Edna L. Toliver Elementary School was a three-story brick building with six granite steps leading up to the wide red front doors, four Doric columns holding the pediment far above the still drowsing heads of sleepy children who wandered in. It had once been the only school, but now was less than half full, the town’s young families having ended up in newer houses in newer parts of town, in newer school districts with newer schools. Old tile walls and plaster ceilings with crumbling places where the water got in and wide halls lined with doors into classrooms and pipes that clanged in winter. Windows obscured with dust, but so high the janitorial staff could not reach them to clean. At the center of the old school, a courtyard no one ever used, its doors always locked. Leah Shepherd would look out into it, at the broken fountain and the overgrown grass and imagined it was a cursed place where the cursed bodies of bad children were buried after having died from being paddled.
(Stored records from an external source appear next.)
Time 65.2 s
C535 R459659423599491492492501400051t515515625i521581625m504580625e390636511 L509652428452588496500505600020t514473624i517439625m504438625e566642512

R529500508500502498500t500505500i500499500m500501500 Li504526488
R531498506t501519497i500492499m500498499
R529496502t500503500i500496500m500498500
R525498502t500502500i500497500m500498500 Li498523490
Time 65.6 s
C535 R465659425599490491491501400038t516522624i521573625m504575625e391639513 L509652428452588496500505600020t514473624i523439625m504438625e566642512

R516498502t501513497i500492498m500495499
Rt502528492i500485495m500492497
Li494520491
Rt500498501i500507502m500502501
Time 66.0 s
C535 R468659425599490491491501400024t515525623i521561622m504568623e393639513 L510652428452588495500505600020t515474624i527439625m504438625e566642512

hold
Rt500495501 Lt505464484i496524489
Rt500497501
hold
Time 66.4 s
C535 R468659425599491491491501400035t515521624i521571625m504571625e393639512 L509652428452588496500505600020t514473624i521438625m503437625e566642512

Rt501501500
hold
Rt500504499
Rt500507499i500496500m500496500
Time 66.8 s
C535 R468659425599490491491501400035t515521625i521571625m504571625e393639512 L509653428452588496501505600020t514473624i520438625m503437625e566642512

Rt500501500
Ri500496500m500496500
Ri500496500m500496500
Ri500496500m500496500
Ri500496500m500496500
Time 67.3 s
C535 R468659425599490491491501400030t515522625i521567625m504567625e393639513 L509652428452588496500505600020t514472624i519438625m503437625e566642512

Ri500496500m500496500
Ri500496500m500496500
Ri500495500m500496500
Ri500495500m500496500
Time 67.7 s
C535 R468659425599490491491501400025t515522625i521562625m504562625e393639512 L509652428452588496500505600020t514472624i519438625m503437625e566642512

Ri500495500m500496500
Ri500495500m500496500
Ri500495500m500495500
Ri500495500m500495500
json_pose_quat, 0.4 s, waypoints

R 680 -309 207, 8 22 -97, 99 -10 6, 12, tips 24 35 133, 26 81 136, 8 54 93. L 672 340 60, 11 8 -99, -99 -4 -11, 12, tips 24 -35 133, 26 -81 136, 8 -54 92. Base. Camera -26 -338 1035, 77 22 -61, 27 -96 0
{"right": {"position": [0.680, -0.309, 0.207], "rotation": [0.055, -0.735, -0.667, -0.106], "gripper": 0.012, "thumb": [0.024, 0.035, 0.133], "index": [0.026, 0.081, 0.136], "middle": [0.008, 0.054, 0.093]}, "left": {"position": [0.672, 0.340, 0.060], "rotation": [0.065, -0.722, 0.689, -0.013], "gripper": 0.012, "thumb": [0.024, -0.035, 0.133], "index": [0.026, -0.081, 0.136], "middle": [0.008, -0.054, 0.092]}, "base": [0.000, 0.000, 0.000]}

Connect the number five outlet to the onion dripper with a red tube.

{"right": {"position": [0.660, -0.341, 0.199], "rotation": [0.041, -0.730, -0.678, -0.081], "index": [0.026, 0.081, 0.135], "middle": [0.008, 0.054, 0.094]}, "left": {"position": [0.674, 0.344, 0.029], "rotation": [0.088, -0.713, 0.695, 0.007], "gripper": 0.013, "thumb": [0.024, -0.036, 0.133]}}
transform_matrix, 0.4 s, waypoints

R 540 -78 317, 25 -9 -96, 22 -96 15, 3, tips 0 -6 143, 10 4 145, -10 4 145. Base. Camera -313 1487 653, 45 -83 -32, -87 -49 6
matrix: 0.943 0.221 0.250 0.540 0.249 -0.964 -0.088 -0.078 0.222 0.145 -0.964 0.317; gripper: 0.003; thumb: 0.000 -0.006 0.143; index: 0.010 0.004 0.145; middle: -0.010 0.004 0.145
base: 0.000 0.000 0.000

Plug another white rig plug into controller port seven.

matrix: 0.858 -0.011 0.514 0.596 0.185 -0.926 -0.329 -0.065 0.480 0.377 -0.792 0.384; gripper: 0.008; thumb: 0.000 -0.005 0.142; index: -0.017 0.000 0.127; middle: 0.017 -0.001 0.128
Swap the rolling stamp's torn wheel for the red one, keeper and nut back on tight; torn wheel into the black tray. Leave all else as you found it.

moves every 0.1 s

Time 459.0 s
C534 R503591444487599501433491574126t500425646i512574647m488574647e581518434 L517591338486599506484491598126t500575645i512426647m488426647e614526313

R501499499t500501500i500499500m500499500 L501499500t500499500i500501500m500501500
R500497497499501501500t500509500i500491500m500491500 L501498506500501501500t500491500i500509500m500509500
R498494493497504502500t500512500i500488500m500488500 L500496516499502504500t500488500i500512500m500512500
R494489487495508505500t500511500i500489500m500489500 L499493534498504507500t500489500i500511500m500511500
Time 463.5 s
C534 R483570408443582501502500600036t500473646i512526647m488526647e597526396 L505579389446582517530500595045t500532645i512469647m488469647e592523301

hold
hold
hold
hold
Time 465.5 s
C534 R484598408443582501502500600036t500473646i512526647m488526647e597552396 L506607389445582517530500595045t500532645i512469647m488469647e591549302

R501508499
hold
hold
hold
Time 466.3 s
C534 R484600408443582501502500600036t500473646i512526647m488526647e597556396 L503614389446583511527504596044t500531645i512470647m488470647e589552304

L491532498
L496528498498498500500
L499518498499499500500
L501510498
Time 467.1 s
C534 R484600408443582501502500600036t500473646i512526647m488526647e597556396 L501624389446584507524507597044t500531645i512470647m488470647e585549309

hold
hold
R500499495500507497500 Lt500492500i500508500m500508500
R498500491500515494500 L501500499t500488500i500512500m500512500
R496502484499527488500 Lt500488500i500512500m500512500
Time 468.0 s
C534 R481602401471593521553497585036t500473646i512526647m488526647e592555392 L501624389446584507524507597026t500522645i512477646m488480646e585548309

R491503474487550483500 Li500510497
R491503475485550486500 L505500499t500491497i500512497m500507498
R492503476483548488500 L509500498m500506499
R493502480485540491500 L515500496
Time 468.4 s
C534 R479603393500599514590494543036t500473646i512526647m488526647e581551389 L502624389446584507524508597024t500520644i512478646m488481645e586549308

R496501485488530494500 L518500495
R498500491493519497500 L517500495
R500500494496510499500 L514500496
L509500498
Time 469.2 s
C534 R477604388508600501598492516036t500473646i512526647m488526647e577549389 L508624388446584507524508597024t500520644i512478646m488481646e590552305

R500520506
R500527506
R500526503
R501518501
And on the third floor were locked rooms, unused, with blinds drawn against the sun, rooms full of old student files, out-of-date textbooks, broken desks and broken chalkboards and broken record players. The lights in the hall were always out, the only illumination being from one window at the far end of the hall, a window that faced out into the courtyard. The empty classrooms were dark with dark shades drawn over the windows in the doors.